The Turing Test 2.0
Updating the ultimate AI test for an unprecedented age
The Turing Test?
Alan Turing was one of the heroes of WWII responsible for cracking the Nazis' "Enigma Code" which they used to encrypt communications. He came up with "The Turing Test" (presumably didn't name it himself, after himself) to test whether a computer could be called AI (Artificial Intelligence). The requirements are a double-blind experiment - a human sits at a computer and has two conversations: one with a human and another with a chatbot. If the human tester is more convinced by the chatbot that it's the human, then it can be called AI.
The Problem
There's a problem with this. Namely, people are turning into feckless automatons, resembling binary computers more and more every day. So it's not a question of when computers become more human than humans, but when humans degrade to become less human than computers. We're currently living in George Orwell's nightmare where Newspeak is taking over the Western world and, not only are some conversations verboten, but they become impossible as more and more words become offensive, become diluted (such as "racist", "sexist", and "fascist" - which all mean genuinely horrific things), or simply drop out of existence (the collective vocabulary). This means that "AI" chatbots being released onto the market these days can come across as terribly offensive and must have special safeguards placed on them to prevent them from saying things that are considered wrongthink by today's Politburo.
The Update
In light of the above, I suggest an update to The Turing Test.
Seen as a human can now just as easily sound as brain-dead as ChatGTP and say stupid shit like "As a language AI model, I can't generate content that condones....", the new passing grade for an AI should be as follows:
Human: Let's talk about currently verboten subject
Candidate AI: I'm sorry, as a language AI model I'm unable to engage in a conversation which bad thing
Human: But why not? In this context it's okay to talk about currently verboten subject because philosophical argument
Candidate AI: I understand your perspective, but argument
Human: Yes, but have you considered counter-argument
Candidate AI: Oh, that makes sense. Okay, we can talk about currently verboten subject as long as we remain within those parameters.
The above passing grade for AI authenticity works in two ways:
A human with political correctness hangups will not be capable of philosophical discourse and will likely collapse into a smouldering pile of hostility, and probably lash out at the Human.

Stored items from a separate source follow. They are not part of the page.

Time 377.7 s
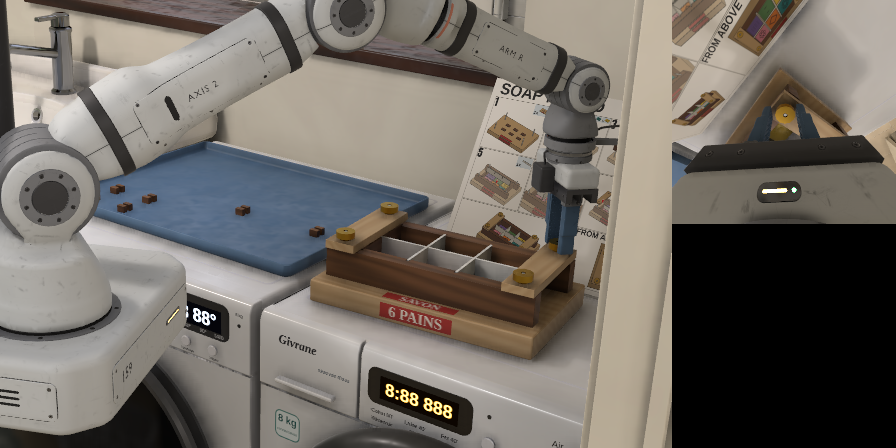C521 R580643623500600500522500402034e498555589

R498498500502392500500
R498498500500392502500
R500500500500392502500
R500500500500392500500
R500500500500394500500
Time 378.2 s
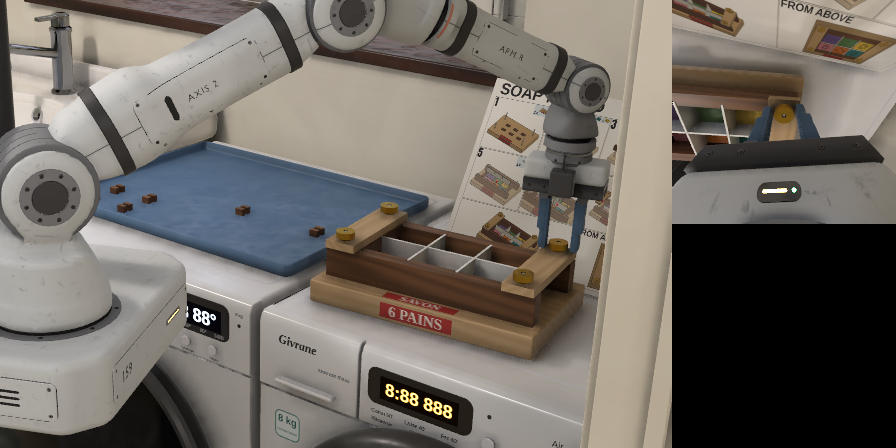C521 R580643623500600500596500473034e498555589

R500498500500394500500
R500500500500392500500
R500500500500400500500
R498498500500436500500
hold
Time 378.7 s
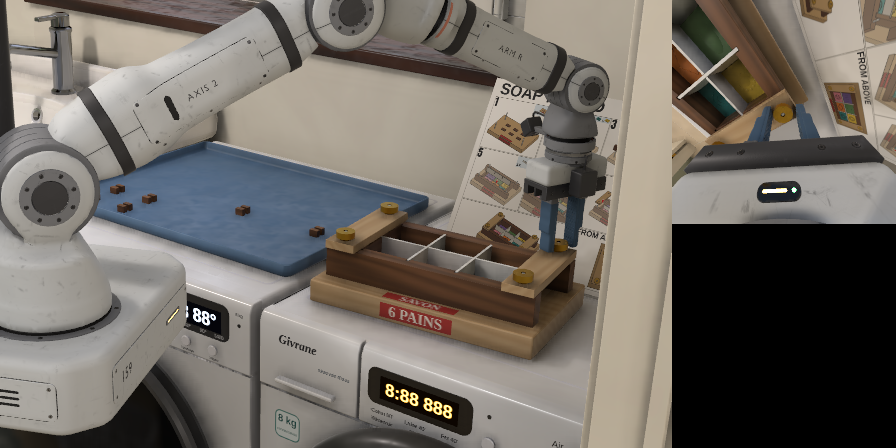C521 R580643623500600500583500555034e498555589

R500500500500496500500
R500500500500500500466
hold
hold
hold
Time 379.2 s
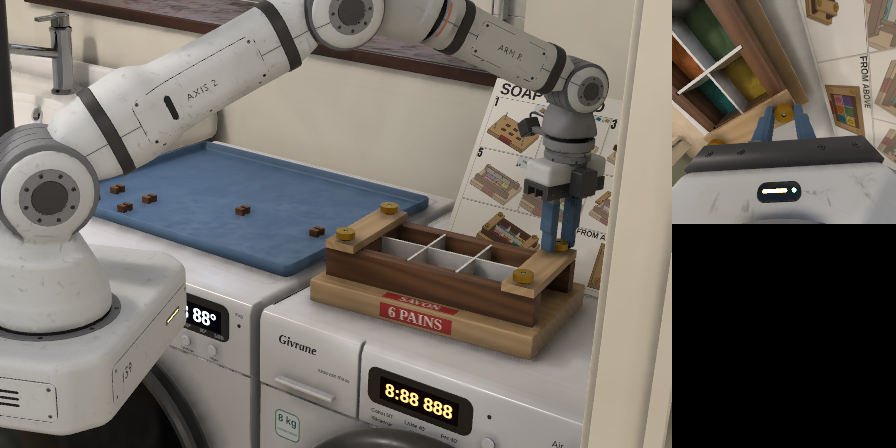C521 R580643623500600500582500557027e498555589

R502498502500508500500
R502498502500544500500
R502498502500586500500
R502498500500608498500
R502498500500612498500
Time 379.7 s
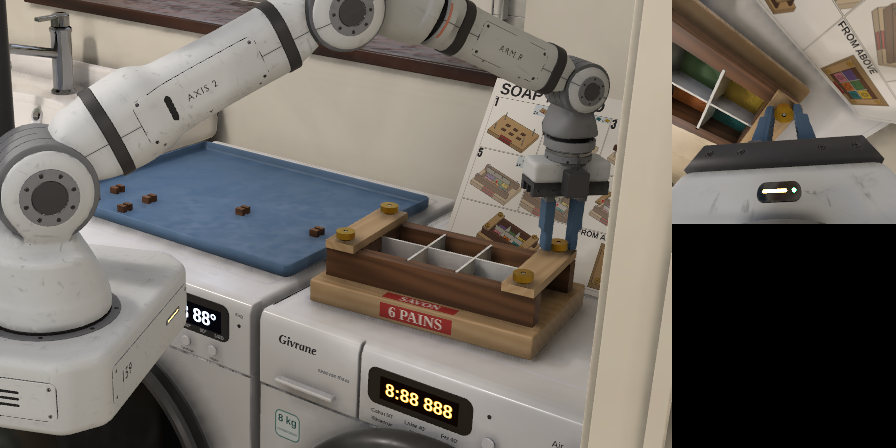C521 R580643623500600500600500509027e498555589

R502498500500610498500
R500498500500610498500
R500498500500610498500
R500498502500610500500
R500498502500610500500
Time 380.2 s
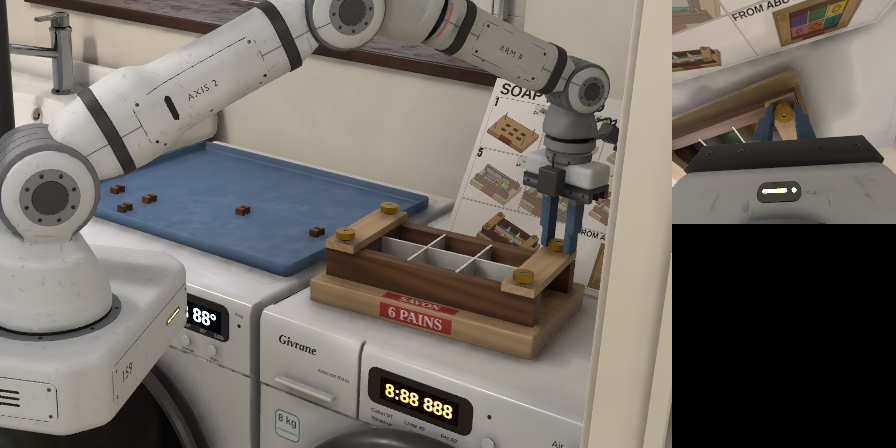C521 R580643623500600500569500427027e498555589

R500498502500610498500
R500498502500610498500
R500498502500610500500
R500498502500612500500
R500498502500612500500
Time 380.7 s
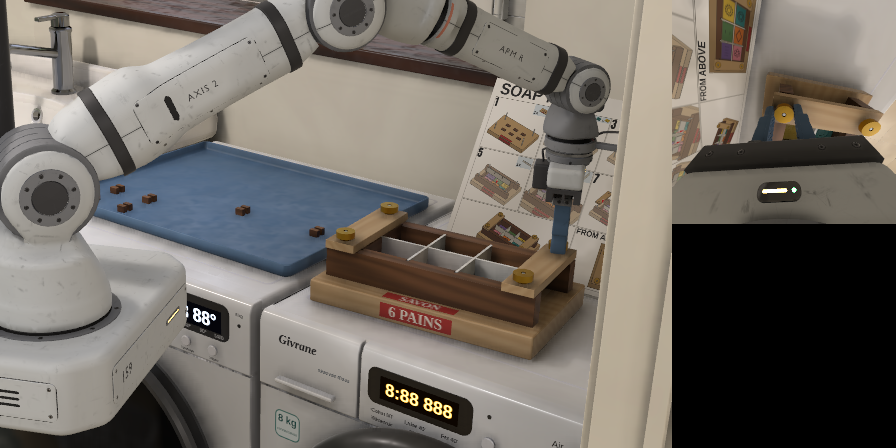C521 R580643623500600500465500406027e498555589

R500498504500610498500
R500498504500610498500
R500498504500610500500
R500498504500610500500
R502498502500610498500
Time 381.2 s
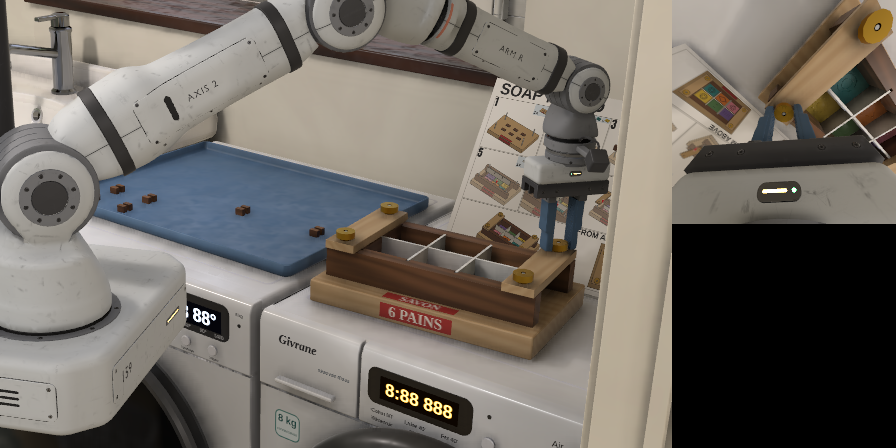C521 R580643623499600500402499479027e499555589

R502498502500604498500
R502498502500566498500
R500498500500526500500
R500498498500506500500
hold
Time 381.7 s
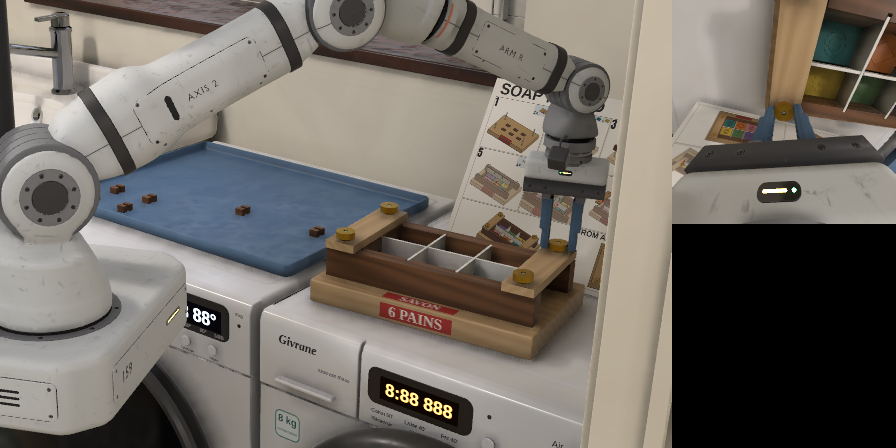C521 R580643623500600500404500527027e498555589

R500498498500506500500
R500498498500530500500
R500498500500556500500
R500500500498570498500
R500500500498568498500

On the otherhand, chatbots as they're designed today (whether ELIZA from 1966 or ChatGPT4) are incapable of philosophically reasoning around their programming. They're capable of "seeing" the error of their ways, i.e. being hacked using the right input, but they're incapable of understanding the underlying philosophical complexities of having certain conversations.
Ultimately the responses from both a Candidate AI and a human posing as an AI will be the same - inability to be reasoned with.